I feel your pain,@Defeatedbylife-my adult child (severely disabled) can be very loud at times and he can be very hard work but we love him so much. Lockdown has been so difficult but thankfully school resumes soon. Very little support for us-been wait listed for services his entire life!

Embracelife · 17/07/2021 23:11

My son had overnight respite breaks from age 10. You need to keep pushing your case
And be willing to hand over your child
To others

He moved into supported living age 20.
It takes time to get supported living availability etc commissioning the house the care etc.
But if you begin asking from teenage tears...
There is respite out there ask other local parents , put case for residential school benefitting the child. Ask about shared care Foster care.respite with Foster families.

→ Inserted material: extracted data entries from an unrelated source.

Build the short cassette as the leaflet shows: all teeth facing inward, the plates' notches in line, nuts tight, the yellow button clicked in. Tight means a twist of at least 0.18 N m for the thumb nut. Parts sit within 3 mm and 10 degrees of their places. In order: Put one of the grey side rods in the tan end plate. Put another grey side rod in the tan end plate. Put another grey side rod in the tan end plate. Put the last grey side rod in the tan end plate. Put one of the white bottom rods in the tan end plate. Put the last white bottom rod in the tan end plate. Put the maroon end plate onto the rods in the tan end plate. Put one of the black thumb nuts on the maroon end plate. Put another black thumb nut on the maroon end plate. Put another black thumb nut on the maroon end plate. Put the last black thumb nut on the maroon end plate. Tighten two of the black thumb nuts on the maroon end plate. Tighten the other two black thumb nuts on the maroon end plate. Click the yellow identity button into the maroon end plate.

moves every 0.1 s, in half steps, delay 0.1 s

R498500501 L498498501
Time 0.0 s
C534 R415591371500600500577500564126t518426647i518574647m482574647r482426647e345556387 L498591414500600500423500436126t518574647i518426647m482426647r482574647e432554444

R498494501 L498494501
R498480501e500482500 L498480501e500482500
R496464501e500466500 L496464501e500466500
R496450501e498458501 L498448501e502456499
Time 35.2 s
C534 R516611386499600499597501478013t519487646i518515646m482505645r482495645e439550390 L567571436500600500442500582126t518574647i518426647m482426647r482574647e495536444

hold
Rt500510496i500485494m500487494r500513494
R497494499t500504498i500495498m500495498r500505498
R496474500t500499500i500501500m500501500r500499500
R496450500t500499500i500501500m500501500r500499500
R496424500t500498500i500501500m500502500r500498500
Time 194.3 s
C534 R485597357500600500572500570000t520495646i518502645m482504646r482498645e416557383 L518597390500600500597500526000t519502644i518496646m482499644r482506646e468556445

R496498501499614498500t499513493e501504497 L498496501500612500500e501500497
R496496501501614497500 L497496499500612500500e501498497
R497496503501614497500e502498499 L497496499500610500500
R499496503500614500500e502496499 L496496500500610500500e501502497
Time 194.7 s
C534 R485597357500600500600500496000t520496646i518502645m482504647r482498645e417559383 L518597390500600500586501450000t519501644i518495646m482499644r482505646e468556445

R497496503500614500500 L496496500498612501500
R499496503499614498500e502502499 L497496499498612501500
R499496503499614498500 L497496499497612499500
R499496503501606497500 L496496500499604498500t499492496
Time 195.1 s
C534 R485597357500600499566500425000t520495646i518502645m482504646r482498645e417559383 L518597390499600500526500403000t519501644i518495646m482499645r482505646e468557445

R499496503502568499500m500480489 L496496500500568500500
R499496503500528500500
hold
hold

Embracelife · 17/07/2021 23:13

Saying no won't help...say yes to anything offered.... let them tgen assess and say their service isnt appropriate and refer you back.
You gotta play the system.
"Parent not interested in support" on your file won't help your case....

Embracelife · 17/07/2021 23:15

That was to mauii2

""They offered to refer me to early help as a gesture of good will. I told them not to bother. My son needed disability specific support.":

Yes aBsolutely but sometimes you gotta play the long game and the system let them refer to early help...if early help then writes that your child needs something else you get back on track....look at local offer. "Saying " don't bother" won't help you.